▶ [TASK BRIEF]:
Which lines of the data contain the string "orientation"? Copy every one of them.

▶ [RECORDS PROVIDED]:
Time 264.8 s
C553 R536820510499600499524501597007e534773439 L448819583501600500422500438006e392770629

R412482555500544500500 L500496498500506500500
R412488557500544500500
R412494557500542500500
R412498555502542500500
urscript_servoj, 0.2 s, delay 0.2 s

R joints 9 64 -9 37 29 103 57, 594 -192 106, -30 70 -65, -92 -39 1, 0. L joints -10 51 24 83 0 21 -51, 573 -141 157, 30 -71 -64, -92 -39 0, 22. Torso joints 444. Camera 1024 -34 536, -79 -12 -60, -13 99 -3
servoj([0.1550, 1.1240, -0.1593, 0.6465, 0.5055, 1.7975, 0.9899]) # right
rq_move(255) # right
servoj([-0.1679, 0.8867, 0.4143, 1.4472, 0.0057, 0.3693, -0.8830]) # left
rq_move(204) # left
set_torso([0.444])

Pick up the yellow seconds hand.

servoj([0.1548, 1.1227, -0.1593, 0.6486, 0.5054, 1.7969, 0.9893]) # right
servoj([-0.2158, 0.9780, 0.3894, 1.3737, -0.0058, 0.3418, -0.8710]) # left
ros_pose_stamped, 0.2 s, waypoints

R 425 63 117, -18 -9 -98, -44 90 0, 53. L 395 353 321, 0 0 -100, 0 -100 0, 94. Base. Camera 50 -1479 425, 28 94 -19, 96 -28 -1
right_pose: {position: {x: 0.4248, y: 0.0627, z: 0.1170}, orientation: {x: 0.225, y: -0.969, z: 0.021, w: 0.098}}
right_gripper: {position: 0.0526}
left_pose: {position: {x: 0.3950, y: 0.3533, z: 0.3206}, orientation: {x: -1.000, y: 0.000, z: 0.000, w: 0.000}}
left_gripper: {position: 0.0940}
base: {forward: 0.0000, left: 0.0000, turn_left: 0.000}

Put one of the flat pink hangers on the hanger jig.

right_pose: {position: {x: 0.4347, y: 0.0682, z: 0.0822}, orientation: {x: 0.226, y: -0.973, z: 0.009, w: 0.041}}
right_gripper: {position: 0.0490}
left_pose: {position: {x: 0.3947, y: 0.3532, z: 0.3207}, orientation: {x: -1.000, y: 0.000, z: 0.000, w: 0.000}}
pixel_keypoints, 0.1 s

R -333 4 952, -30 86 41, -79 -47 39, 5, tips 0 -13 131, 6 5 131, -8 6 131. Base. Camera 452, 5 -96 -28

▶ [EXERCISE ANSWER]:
right_pose: {position: {x: 0.4248, y: 0.0627, z: 0.1170}, orientation: {x: 0.225, y: -0.969, z: 0.021, w: 0.098}}
left_pose: {position: {x: 0.3950, y: 0.3533, z: 0.3206}, orientation: {x: -1.000, y: 0.000, z: 0.000, w: 0.000}}
right_pose: {position: {x: 0.4347, y: 0.0682, z: 0.0822}, orientation: {x: 0.226, y: -0.973, z: 0.009, w: 0.041}}
left_pose: {position: {x: 0.3947, y: 0.3532, z: 0.3207}, orientation: {x: -1.000, y: 0.000, z: 0.000, w: 0.000}}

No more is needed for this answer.